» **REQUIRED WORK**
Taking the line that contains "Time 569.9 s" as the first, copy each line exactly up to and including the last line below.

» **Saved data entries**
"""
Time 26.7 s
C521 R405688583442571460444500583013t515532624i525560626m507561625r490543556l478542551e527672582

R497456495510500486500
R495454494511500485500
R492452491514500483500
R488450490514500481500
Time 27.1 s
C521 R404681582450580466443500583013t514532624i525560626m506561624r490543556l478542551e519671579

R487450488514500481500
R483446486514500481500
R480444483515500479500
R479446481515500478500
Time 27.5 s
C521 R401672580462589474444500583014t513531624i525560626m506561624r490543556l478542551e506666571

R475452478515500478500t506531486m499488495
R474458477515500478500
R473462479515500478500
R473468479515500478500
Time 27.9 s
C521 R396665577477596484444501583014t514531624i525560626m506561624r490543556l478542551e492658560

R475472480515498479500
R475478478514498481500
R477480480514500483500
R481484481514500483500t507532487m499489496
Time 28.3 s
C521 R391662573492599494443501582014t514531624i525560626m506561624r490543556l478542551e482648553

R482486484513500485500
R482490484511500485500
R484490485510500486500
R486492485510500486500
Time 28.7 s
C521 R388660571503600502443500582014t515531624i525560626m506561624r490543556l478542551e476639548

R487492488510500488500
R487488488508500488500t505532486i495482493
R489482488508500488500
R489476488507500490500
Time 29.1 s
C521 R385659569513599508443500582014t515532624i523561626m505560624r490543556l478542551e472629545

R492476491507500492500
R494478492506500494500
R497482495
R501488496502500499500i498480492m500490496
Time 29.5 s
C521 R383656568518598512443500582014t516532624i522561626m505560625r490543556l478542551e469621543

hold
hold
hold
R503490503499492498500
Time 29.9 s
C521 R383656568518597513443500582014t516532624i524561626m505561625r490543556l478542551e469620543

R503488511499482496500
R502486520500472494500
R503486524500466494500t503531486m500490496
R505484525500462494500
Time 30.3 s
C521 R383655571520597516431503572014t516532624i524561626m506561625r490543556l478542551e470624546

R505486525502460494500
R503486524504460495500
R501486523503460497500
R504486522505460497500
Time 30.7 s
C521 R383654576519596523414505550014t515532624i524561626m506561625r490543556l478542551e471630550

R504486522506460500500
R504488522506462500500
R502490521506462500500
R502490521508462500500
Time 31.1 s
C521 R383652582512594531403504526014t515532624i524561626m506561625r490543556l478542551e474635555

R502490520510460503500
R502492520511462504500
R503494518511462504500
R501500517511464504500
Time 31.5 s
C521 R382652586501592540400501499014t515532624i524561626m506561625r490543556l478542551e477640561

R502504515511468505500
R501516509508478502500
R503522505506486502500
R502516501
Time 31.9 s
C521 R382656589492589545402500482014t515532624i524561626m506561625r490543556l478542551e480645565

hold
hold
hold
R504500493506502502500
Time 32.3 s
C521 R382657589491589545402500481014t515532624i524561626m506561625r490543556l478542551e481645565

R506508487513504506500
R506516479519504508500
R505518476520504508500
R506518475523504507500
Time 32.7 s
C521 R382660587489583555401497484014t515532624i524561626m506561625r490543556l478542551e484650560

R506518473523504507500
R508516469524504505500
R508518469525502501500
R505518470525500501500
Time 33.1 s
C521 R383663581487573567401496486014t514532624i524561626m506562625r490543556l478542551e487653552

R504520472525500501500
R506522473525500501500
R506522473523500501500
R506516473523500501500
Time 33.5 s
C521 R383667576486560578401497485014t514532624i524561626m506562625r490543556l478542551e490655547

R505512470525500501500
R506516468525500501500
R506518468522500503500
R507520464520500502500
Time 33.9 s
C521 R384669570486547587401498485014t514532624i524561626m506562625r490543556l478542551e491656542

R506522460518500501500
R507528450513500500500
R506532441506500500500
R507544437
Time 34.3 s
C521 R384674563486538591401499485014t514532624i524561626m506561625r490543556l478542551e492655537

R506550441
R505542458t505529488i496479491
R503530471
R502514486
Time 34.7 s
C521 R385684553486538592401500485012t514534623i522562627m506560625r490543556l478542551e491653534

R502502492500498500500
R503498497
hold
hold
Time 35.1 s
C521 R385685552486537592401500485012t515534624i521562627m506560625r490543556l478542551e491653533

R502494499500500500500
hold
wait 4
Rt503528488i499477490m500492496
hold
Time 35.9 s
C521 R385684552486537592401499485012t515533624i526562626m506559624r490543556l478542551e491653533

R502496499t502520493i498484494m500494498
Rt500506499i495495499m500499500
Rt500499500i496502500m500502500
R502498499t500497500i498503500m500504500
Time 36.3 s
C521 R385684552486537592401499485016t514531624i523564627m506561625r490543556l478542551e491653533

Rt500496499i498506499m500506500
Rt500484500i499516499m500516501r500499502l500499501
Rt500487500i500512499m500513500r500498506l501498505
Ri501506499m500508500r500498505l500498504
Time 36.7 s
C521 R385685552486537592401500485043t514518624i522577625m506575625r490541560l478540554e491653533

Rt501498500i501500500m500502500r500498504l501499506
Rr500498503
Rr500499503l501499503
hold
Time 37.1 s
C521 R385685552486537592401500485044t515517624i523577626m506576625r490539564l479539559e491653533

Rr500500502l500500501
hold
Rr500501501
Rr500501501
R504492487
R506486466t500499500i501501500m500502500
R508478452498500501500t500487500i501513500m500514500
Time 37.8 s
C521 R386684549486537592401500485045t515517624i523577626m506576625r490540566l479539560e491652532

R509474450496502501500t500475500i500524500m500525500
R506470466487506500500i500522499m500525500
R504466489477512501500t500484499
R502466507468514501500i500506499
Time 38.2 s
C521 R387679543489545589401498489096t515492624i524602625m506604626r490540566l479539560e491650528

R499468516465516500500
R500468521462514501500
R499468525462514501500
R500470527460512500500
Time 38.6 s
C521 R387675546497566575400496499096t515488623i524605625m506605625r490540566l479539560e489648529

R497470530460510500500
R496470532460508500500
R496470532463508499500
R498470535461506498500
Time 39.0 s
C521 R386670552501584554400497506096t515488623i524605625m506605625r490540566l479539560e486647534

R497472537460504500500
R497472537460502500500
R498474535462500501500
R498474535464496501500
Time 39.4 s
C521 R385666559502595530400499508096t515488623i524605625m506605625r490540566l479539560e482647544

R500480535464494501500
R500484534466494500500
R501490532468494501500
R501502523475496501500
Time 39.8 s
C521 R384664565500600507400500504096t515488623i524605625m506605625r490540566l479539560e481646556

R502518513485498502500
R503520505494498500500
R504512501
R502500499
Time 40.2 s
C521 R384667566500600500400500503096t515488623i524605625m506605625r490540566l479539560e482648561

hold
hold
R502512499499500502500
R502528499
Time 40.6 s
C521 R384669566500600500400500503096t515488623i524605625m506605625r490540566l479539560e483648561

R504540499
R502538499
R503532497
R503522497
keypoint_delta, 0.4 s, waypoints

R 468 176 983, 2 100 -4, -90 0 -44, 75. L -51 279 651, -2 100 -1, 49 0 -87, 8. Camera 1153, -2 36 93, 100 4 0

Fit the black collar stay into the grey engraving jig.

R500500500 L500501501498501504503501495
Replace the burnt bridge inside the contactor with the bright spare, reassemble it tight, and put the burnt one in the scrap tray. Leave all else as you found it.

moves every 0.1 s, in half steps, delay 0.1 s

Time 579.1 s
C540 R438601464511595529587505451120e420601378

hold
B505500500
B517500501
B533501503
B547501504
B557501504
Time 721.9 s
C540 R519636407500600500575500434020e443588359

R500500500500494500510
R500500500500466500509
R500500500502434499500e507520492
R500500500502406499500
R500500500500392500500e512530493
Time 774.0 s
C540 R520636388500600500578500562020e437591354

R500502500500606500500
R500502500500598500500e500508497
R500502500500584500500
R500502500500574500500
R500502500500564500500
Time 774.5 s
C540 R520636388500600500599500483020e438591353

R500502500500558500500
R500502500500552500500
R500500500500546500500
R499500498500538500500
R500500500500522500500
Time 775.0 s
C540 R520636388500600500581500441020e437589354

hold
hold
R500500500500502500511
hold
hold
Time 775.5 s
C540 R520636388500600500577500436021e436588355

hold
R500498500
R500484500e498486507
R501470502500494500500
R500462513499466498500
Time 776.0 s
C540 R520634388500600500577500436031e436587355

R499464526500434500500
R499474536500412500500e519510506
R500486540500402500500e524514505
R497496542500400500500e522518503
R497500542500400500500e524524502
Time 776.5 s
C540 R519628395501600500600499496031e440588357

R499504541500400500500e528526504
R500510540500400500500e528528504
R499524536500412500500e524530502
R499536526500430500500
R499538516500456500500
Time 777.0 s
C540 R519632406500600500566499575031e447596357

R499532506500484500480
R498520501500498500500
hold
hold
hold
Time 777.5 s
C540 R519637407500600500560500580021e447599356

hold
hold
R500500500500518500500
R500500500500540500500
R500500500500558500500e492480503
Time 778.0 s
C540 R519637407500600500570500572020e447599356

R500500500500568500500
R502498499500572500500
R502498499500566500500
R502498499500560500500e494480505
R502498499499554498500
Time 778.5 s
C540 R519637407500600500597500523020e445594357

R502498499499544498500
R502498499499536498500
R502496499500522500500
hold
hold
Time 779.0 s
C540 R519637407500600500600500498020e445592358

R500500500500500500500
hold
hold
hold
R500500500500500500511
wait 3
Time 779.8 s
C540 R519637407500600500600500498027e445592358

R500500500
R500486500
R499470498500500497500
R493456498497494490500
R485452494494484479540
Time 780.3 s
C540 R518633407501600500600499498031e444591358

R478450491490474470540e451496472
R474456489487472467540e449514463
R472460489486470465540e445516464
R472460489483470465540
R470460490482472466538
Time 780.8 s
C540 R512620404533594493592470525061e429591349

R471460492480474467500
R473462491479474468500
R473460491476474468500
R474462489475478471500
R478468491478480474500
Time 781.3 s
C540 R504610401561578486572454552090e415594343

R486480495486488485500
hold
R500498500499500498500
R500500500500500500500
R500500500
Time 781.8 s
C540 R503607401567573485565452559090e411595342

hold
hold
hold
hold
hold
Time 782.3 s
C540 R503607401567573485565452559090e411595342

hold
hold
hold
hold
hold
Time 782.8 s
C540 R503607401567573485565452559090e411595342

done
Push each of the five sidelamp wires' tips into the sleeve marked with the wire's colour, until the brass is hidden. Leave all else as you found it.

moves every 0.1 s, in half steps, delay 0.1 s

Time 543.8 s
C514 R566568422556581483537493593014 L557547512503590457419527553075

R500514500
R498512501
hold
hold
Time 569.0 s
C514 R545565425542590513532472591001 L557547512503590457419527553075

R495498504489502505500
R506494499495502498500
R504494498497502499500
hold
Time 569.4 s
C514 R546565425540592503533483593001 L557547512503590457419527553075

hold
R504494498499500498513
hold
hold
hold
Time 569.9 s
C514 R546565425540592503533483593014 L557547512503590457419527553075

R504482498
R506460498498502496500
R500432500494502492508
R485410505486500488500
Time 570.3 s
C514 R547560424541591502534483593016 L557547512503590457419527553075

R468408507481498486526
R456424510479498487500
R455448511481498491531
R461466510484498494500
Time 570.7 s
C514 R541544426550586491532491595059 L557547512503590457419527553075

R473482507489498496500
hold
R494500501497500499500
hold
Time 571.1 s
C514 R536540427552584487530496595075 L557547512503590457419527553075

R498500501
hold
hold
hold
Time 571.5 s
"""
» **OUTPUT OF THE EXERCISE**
Time 569.9 s
C514 R546565425540592503533483593014 L557547512503590457419527553075

R504482498
R506460498498502496500
R500432500494502492508
R485410505486500488500
Time 570.3 s
C514 R547560424541591502534483593016 L557547512503590457419527553075

R468408507481498486526
R456424510479498487500
R455448511481498491531
R461466510484498494500
Time 570.7 s
C514 R541544426550586491532491595059 L557547512503590457419527553075

R473482507489498496500
hold
R494500501497500499500
hold
Time 571.1 s
C514 R536540427552584487530496595075 L557547512503590457419527553075

R498500501
hold
hold
hold
Time 571.5 s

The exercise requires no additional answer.